CONCLUSIONS: Our machine-learning model that identifies acute UGIB patients who need hemostatic endoscopic intervention showed to have fair accuracy. Further development and identifying more specific parameters might improve the performance of the model.

Table 1. Baseline characteristics and clinical presentation of the cohorts
Figure 1. Parameters for linear discrimination analysis model and example of the result
Background and aims: EUS-guided needle-based confocal laser endomicroscopy (EUS-nCLE) can differentiate high-grade dysplasia/adenocarcinoma (HGD-Ca) in branch duct intraductal papillary mucinous neoplasms (BD-IPMNs) but requires manual interpretation and is prone to subjectivity. We have derived predictive artificial intelligence (AI) algorithms to facilitate nCLE guided risk stratification of BD-IPMNs using manually pre-edited high-yield nCLE videos. We sought to develop a nCLE-AI algorithm to automatically edit a full-length, unedited nCLE video and risk-stratify BD-IPMNs.

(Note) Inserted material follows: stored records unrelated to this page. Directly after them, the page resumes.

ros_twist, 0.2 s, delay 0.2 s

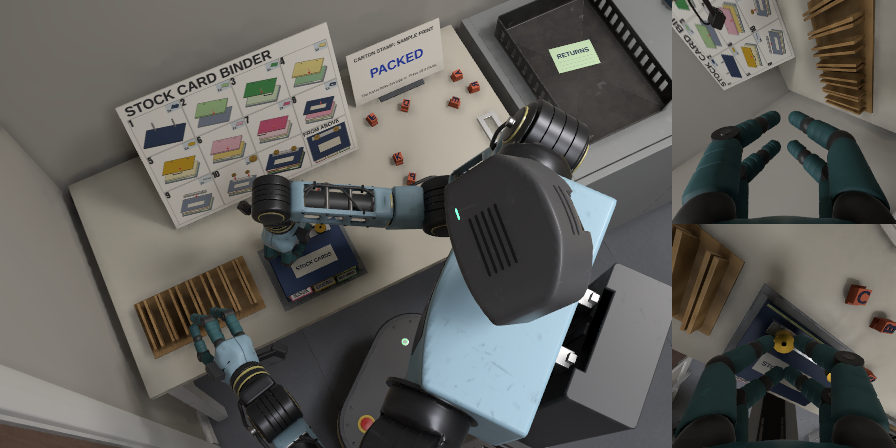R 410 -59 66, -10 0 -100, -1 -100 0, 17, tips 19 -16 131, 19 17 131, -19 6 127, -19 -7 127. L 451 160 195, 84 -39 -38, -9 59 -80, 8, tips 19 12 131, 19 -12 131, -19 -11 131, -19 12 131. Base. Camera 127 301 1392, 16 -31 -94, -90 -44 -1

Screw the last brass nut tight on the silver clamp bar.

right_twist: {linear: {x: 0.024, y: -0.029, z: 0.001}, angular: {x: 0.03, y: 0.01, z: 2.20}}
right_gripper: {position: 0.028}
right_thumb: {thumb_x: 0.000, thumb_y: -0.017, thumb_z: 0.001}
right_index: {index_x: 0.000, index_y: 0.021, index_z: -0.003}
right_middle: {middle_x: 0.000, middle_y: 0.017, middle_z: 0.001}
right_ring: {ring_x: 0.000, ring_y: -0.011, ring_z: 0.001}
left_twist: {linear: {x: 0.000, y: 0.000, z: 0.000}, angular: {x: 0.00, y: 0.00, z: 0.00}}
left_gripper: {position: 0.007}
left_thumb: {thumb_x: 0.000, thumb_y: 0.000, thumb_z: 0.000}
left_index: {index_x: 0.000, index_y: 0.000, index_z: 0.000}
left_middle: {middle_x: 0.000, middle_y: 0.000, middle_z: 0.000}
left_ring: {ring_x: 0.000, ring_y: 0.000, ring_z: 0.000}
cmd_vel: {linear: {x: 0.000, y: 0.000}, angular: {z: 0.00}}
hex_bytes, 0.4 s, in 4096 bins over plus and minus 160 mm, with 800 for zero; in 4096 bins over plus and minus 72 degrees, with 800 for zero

Methods: Patients with a reference histopathological diagnosis of BD-IPMNs were enrolled from two prospective studies evaluating EUS-nCLE (1) INDEX, a single-center study (n=145; 2015-2018; NCT02516488) and (2) CLIMB, an ongoing multi-center study (2018-present, n=183; NCT03492151). We designed two CAD-convolutional neural network (CNN) algorithms: (1) to effectively edit nCLE video to that of a high-yield enriched video with pathognomonic papillary structures, and (2) CNN-AI system to automatically extract nCLE features for risk stratification of the BD-IPMNs (Figure 1). The ability of the AI algorithm to detect HGD-Ca was compared to the reference standard of histopathology, and diagnostic parameters were calculated. Diagnostic parameters for the revised 2017 International Consensus Guidelines (ICG) were also computed.

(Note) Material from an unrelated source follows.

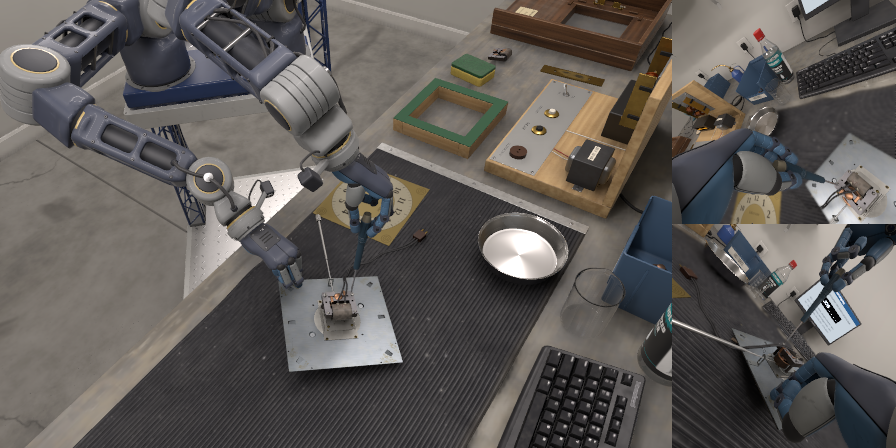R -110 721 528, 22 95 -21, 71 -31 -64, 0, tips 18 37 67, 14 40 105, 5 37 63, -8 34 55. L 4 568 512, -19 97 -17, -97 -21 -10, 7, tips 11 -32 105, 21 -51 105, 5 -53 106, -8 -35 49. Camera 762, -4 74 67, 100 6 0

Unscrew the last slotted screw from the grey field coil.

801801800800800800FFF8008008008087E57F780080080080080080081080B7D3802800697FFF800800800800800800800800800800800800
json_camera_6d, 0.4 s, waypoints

Results: A total of 60 subjects were analyzed. The mean (±SD) duration of full-length nCLE was 6.45 ± 2.8 minutes. Twenty-five subject videos were used for developing and training the AI algorithm, and the model was tested using the remaining 35 cases. In the final 35-subject test group (female 34.3%, mean age 67±9 years, mean cyst diameter 36.3 ± 10.3 mm), 20% of the BD-IPMNs were histopathologically diagnosed as HGD-Ca. The nCLE-AI-algorithm successfully edited full-length nCLE videos from the test set (n=35) and detected HGD-Ca with a sensitivity, specificity, and diagnostic accuracy of 71% (95% CI 36- 92%), 64% (95% CI 46-79%), and 66% (95% CI 49-79%), respectively. In comparison, the revised 2017 ICG performance in the same test set was 43% sensitive (95% CI 16-75%), 89% specific (95% CI 73-96%), and 80% accurate (95% CI 64-90%) (Table 1).

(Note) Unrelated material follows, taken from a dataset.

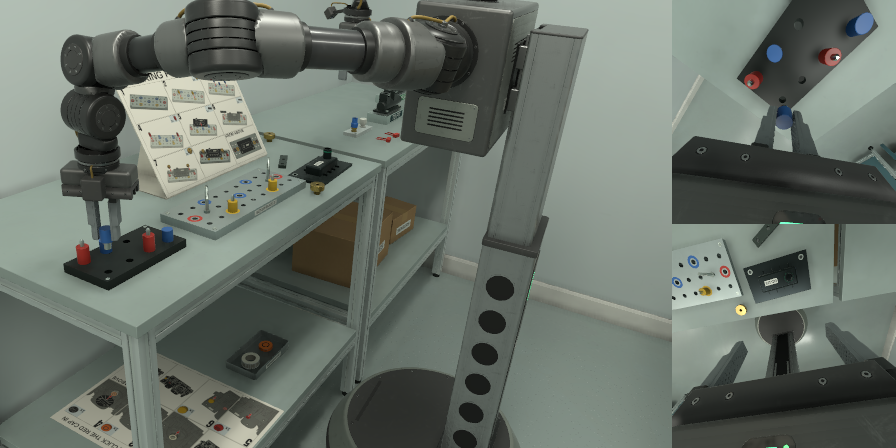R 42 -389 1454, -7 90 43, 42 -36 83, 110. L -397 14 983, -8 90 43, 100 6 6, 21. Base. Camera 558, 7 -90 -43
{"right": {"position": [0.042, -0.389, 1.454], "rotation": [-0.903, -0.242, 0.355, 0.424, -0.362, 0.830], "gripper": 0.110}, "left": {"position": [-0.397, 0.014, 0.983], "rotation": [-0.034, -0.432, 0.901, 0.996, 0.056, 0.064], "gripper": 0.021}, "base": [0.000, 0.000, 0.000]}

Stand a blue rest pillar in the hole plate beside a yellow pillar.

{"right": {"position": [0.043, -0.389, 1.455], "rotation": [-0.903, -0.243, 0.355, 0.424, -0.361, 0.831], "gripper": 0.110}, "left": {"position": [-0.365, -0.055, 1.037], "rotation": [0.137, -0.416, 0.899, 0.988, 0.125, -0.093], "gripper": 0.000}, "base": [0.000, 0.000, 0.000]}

Conclusion: We have demonstrated that a preliminary CNN-AI model can successfully edit full length nCLE videos and risk stratify IPMNs within a limited dataset and was not inferior to current standard of care guidelines. Future AI model improvements utilizing larger databases and multicenter validation will enhance the accuracy and fully automate the process for real-time interpretation.